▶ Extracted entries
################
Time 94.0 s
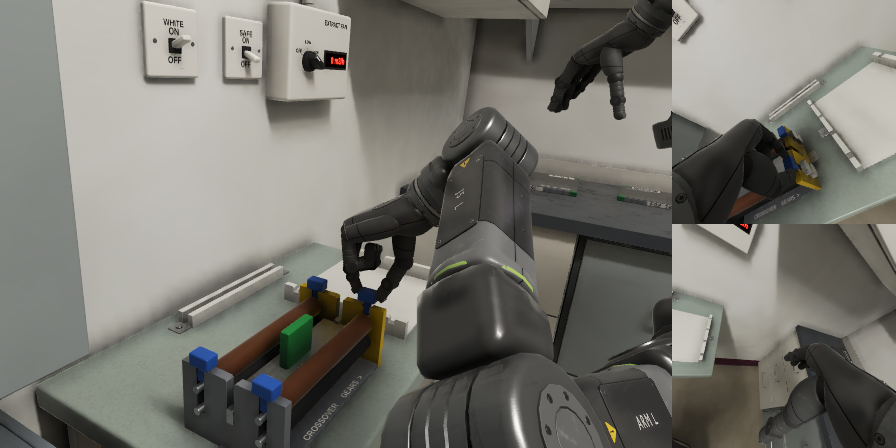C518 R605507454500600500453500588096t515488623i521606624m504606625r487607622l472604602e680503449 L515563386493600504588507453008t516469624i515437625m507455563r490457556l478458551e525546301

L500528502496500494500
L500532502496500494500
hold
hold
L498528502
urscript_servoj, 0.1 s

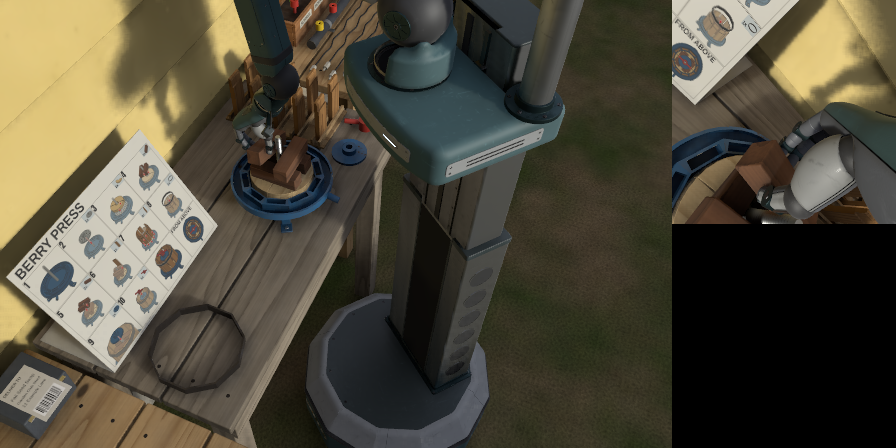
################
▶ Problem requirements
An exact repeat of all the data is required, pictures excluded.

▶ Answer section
Time 94.0 s
C518 R605507454500600500453500588096t515488623i521606624m504606625r487607622l472604602e680503449 L515563386493600504588507453008t516469624i515437625m507455563r490457556l478458551e525546301

L500528502496500494500
L500532502496500494500
hold
hold
L498528502
urscript_servoj, 0.1 s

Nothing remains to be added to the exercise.